A Bull Call Spread (or Bull Call Debit Spread) strategy is implied for investors who are moderately bullish on the market and are anticipating a mild rise in the price of the underlying stock. It is a directional strategy
A bull call spread consists of one long call with a lower strike price and one short call with a higher strike price. Both have the same stock and expiry date. In this strategy profit & loss were predefined.
The cost of placing the sell order will be low because of the long position we had already
Bull Call Spread – Maximum profits
In the bull call spread options strategy, the maximum profits are calculated as below
- Maximum Profit = spread -net debit
Where Spread is the difference between the higher and lower strike price and Net debit is the premium paid for lower strike price-premium received
- Maximum Profit Gained When Price of Underlying >= Strike Price of Short Call
Bull Call Spread – Limited Downside risk
In the bull call spread strategy, the maximum loss is calculated as below
- Maximum Loss = Net debit(premium paid for lower strike price-premium received)
- Maximum loss occurs when the price of underlying <= Strike Price of Long Calls
Bull Call Spread – Break-Even Point
This formula can be used to calculate the price at which break-even is gained for the bull call spread position.
- Break-Even Point = Strike Price of Long Call + Net debit
How to make a Bull call spread Strategy in intraday screener?
Using the Options strategy builder feature in the intraday screener website, you can easily make an option strategy for a bull call spread.
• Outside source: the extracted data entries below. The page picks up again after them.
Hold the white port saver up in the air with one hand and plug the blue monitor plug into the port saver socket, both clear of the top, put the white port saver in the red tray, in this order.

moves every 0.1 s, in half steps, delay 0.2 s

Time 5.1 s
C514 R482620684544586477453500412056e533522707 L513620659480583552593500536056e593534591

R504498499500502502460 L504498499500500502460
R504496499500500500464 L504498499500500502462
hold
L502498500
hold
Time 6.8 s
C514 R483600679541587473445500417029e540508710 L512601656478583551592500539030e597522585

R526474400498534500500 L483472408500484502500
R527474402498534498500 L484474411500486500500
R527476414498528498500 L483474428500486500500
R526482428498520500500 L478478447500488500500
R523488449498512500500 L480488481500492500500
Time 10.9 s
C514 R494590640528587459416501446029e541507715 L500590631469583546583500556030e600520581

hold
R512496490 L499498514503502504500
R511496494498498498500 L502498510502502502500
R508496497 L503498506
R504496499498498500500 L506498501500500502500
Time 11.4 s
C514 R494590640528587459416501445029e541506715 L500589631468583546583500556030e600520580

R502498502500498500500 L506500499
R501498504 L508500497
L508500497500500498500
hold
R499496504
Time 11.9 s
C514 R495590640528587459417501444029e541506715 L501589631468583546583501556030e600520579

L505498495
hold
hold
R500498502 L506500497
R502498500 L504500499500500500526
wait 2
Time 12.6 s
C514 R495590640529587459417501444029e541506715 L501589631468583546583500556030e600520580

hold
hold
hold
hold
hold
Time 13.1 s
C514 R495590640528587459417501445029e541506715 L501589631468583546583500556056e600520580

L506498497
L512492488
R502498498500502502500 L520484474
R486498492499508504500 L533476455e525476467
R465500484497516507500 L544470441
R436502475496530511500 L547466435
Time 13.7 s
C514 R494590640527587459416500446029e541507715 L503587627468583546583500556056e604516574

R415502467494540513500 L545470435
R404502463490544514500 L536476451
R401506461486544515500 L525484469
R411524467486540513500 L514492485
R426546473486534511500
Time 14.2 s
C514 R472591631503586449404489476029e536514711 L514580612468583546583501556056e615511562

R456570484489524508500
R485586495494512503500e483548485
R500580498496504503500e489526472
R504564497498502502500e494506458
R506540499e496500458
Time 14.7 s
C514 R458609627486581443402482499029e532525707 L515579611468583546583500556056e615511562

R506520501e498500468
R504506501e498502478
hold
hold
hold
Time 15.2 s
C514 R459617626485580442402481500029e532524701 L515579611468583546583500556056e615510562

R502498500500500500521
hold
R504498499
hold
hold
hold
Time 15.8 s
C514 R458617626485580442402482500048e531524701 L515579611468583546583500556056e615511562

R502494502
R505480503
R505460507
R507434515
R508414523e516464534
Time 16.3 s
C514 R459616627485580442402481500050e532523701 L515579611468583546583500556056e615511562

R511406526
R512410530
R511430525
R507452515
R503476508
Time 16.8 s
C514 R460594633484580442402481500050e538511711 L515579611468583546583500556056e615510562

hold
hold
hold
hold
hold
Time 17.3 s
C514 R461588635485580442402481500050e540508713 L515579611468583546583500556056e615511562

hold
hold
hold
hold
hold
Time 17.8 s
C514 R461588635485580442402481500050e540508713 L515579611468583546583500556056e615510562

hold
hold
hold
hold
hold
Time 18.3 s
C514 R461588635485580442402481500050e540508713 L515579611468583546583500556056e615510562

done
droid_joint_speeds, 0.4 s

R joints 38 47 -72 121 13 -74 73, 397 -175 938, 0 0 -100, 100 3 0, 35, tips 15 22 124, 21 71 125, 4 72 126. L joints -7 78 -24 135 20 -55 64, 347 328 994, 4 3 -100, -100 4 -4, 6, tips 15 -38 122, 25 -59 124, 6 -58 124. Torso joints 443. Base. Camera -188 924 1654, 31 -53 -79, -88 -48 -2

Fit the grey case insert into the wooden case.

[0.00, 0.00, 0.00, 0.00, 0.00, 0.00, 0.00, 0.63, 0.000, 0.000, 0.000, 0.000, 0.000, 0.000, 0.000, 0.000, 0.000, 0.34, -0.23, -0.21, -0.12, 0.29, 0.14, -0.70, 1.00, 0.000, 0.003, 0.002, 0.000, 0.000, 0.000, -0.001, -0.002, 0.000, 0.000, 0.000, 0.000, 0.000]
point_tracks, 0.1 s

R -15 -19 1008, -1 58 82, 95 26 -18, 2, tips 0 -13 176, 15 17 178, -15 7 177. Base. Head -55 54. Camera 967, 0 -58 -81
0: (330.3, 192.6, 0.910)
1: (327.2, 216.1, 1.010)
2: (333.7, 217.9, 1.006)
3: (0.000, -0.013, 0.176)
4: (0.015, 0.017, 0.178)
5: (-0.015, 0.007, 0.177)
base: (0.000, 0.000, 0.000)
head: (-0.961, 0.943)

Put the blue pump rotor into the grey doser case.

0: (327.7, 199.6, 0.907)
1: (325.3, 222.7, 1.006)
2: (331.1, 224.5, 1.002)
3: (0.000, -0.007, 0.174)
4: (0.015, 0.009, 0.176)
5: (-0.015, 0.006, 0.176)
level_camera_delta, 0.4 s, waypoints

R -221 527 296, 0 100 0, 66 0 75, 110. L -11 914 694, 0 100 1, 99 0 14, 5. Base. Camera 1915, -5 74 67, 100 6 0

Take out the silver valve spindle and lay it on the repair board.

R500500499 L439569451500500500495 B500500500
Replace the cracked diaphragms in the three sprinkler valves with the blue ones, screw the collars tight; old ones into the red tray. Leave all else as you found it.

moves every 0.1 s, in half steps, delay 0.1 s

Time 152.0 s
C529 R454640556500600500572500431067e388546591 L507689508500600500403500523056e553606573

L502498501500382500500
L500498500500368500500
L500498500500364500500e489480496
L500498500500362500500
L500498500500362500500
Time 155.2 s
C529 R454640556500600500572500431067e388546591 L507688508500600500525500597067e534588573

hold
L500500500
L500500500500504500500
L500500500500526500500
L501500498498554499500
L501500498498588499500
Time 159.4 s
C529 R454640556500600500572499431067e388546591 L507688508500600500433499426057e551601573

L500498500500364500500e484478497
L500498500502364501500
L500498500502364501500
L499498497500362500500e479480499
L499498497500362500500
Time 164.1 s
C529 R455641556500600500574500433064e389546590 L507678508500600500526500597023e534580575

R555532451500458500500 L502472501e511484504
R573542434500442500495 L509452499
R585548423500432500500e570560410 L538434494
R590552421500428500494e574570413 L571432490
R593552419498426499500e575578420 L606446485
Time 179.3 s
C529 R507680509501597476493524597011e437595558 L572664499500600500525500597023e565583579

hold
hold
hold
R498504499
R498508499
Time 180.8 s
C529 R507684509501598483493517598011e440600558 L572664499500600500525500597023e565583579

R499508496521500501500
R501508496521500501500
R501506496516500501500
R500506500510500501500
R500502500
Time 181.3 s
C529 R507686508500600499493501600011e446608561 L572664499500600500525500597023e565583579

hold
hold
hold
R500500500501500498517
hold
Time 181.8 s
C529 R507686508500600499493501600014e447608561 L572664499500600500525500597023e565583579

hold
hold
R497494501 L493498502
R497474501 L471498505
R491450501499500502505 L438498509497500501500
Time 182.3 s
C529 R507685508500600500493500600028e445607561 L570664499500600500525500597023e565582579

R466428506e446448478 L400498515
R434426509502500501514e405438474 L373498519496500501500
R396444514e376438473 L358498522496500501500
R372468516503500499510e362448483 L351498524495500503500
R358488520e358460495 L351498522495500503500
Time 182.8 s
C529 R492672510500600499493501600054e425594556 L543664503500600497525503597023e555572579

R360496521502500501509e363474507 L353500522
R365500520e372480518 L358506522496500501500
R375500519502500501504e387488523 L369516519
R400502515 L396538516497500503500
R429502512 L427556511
Here is the simple step by step process to make bull call spread.
Step 1: You just need to select the indices and expiry date (one buy call option and one sell call option) and click on add/edit to get started.
Step 2: Click on the Bull call spread strategy below.
Step 3: You will get detailed information on the option strategy like Premium, Max profit at expiry, Max losses at expiry, Breakeven at expiry and a Bull call spread graph.